For £17.7m, shuttle is a gift that's out of this world

It flew faster and higher than any machine in history and was the was the ultimate boy's toy, but at $42 million (£25.8 m) it was beyond most budgets. But now the price of Nasa's soon-to-be redundant space shuttles has plummeted to something more down-to-earth: a new analysis of the costs of hauling the monster from the Kennedy Space Centre to a major US airport has led the space agency to slash the price to $28.2 m (£17.7m) .
Discovery, which has completed 37 missions into space and 5,247 orbits, has already been promised to the Smithsonian Institution's National Air and Space Museum, but shuttles Atlantis and Endeavour are still available.
Nasa is also mulling the possibility of putting Enterprise, a shuttle prototype that never made it to space, on sale.
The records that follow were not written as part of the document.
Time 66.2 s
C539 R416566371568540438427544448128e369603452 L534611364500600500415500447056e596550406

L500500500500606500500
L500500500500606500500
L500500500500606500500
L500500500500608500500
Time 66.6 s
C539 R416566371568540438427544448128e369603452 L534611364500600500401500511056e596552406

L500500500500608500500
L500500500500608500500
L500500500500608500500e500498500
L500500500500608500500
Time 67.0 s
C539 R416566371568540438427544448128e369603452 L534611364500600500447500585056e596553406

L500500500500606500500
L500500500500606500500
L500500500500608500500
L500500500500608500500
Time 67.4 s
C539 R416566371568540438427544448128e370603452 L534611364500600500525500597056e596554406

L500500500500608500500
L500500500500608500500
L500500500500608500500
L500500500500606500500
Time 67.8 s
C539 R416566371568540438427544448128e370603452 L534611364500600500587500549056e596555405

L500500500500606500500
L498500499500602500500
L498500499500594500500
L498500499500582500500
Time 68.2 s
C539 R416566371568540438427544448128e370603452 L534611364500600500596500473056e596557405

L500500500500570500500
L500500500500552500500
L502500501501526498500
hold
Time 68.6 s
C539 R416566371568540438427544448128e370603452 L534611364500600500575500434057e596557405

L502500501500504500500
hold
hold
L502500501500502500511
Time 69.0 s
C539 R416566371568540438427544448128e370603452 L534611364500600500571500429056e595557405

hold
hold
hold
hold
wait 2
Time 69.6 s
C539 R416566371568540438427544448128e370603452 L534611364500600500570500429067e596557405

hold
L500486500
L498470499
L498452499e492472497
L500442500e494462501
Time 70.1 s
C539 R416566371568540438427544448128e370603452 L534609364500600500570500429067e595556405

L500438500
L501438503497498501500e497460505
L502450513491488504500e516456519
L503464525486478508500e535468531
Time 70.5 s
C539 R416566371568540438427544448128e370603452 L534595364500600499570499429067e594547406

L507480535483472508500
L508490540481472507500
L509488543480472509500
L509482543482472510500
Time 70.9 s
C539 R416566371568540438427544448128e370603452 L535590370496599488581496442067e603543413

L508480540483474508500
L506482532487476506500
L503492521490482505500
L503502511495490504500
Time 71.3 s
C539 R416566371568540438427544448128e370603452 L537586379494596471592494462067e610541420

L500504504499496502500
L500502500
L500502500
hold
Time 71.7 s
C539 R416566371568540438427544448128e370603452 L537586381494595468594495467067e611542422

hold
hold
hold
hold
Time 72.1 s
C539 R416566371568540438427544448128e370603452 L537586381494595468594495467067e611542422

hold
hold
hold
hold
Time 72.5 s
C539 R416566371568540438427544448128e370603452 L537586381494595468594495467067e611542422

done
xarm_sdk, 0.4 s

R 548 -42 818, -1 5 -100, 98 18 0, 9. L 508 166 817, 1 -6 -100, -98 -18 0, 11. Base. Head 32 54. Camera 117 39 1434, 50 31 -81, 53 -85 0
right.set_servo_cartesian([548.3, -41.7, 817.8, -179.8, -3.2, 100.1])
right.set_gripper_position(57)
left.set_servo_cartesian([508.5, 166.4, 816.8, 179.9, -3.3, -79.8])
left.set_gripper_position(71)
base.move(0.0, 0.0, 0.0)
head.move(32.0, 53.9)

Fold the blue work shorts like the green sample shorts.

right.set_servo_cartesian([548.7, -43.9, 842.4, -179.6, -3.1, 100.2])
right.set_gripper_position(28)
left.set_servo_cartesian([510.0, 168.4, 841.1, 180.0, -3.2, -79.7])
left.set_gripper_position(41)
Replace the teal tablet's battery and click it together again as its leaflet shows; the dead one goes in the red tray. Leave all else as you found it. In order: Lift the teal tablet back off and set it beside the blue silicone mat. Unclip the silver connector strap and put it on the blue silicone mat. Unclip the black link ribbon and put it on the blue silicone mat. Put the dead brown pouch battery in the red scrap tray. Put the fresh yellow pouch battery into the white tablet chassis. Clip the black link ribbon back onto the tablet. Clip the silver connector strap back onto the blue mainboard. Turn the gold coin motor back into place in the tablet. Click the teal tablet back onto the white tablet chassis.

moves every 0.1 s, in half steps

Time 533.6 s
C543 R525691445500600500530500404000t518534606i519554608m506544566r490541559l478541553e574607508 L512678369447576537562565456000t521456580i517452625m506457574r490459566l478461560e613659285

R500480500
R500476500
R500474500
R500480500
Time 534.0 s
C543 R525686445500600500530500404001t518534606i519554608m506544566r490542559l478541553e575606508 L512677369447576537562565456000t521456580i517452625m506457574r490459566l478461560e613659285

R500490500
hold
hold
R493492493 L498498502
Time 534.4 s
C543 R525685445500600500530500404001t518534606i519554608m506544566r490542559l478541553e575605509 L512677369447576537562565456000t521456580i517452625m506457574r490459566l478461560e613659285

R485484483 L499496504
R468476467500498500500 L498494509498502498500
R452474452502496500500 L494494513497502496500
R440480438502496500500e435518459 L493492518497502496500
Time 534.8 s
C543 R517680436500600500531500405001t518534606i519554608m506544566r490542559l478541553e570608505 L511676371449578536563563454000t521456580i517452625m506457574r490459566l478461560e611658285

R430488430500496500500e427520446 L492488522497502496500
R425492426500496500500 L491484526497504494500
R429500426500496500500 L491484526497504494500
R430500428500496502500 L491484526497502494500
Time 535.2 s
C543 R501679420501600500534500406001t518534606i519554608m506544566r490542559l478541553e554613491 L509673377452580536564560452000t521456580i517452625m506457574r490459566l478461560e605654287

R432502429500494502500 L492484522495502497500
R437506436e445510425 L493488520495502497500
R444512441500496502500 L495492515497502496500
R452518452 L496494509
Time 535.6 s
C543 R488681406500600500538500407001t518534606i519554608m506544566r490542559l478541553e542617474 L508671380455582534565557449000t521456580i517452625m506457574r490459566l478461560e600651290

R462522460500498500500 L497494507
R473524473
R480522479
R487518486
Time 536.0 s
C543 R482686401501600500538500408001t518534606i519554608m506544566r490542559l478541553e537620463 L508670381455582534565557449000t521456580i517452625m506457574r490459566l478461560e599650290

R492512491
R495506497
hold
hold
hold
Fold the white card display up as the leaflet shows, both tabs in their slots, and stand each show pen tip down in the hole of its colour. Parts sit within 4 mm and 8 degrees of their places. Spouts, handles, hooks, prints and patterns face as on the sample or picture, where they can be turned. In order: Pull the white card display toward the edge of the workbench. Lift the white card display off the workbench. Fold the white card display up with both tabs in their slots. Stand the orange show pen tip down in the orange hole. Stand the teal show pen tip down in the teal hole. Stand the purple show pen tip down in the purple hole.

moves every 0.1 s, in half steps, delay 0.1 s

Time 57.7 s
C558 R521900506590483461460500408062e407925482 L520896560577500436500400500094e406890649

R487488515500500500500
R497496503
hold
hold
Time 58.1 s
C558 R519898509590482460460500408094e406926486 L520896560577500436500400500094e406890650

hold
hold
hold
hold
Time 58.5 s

Nasa decided to sell the shuttles ahead of their retirement later this year. They are set to be replaced by the new Ares 1-X rocket, which is due to take over all manned space flights in 2015.
If the new price is still too daunting, an even bigger bargain comes in the shape of the shuttle's engines - no longer required once the craft is in a museum. The agency offered them for sale at between $400,000 and $800,000, but there were no takers. They are now offering them free, to anyone with the wherewithal to take them home.